Off topic but for years I've been using a one-off proxy to strip javascript and ...

1ark · on May 25, 2023

They are probably just checking headers such as user agent and cookies. Would copy whatever your normal browser sends and put it in the urllib.request. If that doesn’t work, then it is likely more sophisticated.

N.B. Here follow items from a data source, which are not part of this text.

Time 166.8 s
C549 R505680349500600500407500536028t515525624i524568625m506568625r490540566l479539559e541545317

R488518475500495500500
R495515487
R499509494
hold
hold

throwaway81523 · on May 25, 2023

I will try that, but a quick look at the error page makes me think it tries to run a javascript blob.

ksala_ · on May 25, 2023

They're just checking the user agent

    $ curl -s -I 'https://www.sfgate.com/' -H 'User-Agent: curl/7.54.1' | head -1
    HTTP/2 403
    
    $curl -s -I 'https://www.sfgate.com/' -H 'User-Agent: Mozilla/5.0 (Macintosh; Intel Mac OS X 10.15; rv:109.0) Gecko/20100101 Firefox/113.0' | head -1   
    HTTP/2 200

One "trick" is that Firefox (and I assume Chrome?) allow you to copy a request as curl - then you can just see if that works in the terminal, and if it does you can binary search for the required headers.

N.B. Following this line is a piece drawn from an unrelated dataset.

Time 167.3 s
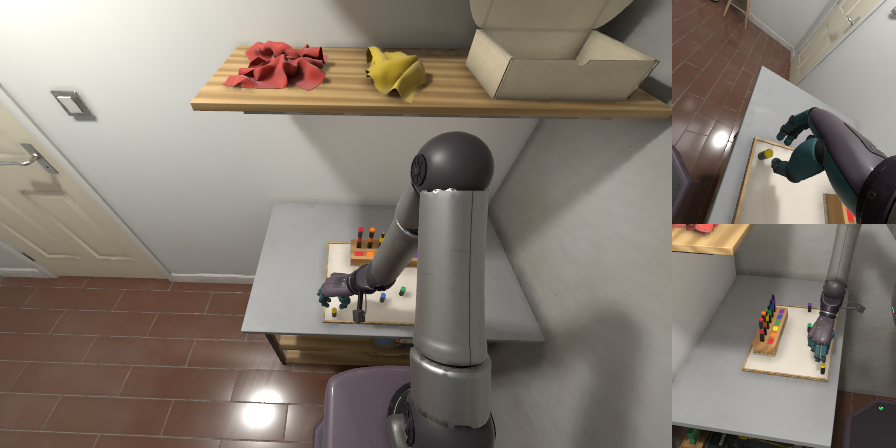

chrisco255 · on May 25, 2023

It probably does. But there are better modern tools like headless Chrome / Puppeteer that can fully render a page with scripts.

withinboredom · on May 25, 2023

Sounds like an ADA lawsuit waiting to happen. I'd send the editor an email explaining how they've reduced usability of the site; especially if you're a paying customer.